Purpose Evaluate effectiveness of artemisinin derivatives.
Evaluate safety of artemisinin derivatives.
Material and methods Retrospective, observational study in regional hospital. Parasitemia and side-effects’evaluation of all patients diagnosed with malaria from July 2016 to July 2017, treated with piperaquine/dihydroartemisinin and/or artesunate. Data obtained from ARIADNA Clinical Station®. Artesunate treatment based on seriousness criteria (parasitaemia greater than 4%, convulsions, shock, spontaneous bleeding, bilirubin greater than 2.5 mg/dL, severe hypoglycaemia, severe normocytic anaemia, haemoglobinuria and hyperlactacidaemia).
Results Fifty-four patients included, age: 36 years (15–60). All patients treated with piperaquine/dihydroartemisinin, 11 treated previously with intravenous artesunate.

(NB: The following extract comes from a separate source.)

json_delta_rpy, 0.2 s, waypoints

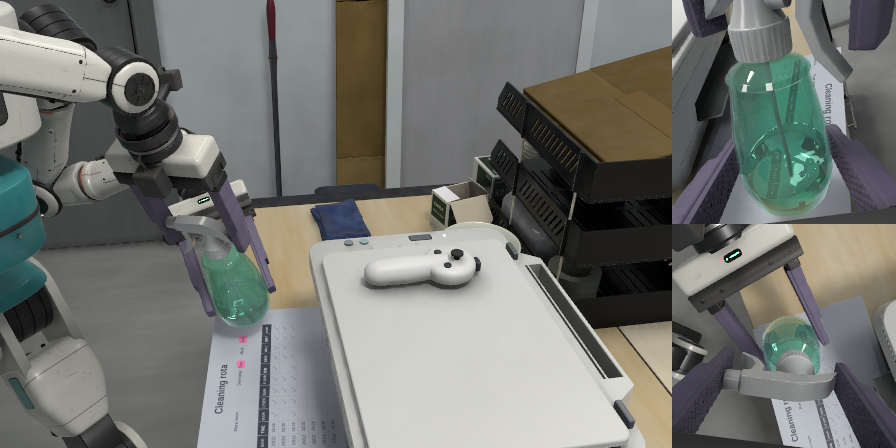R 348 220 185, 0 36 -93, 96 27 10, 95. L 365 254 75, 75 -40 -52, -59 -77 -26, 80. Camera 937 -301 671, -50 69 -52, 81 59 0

Parasitaemia: 8.61% (0%–37.5%). Time controls: 24 hours (23 patients, 42.29%), 48 hours (25 patients, 46.29%), 72 hours (three patients, 5.56%) 96 hours (one patient, 1.85%), 120 hours (one patient, 1.85%) and 144 hours (one patient, 1.85%). Ninepatients required artesunate due to serious parasitaemia and two to bilirubin over 3.9 mg/dL. Parasitaemia: 10.25% (4%–37.5%, excluding seriousness criteria). 2.45% after two doses of artesunate at 2.4 mg/kg. Only one patient (HIV diagnosed) over 2% after 48 hours and three doses. One patient died 1 month later due to HIV complications with no parasitaemia.
Mean hospitalisation stay: 2.31 days/patient (3.72 days/patient in artesunate subgroup), no readmission due to recurrence of malaria.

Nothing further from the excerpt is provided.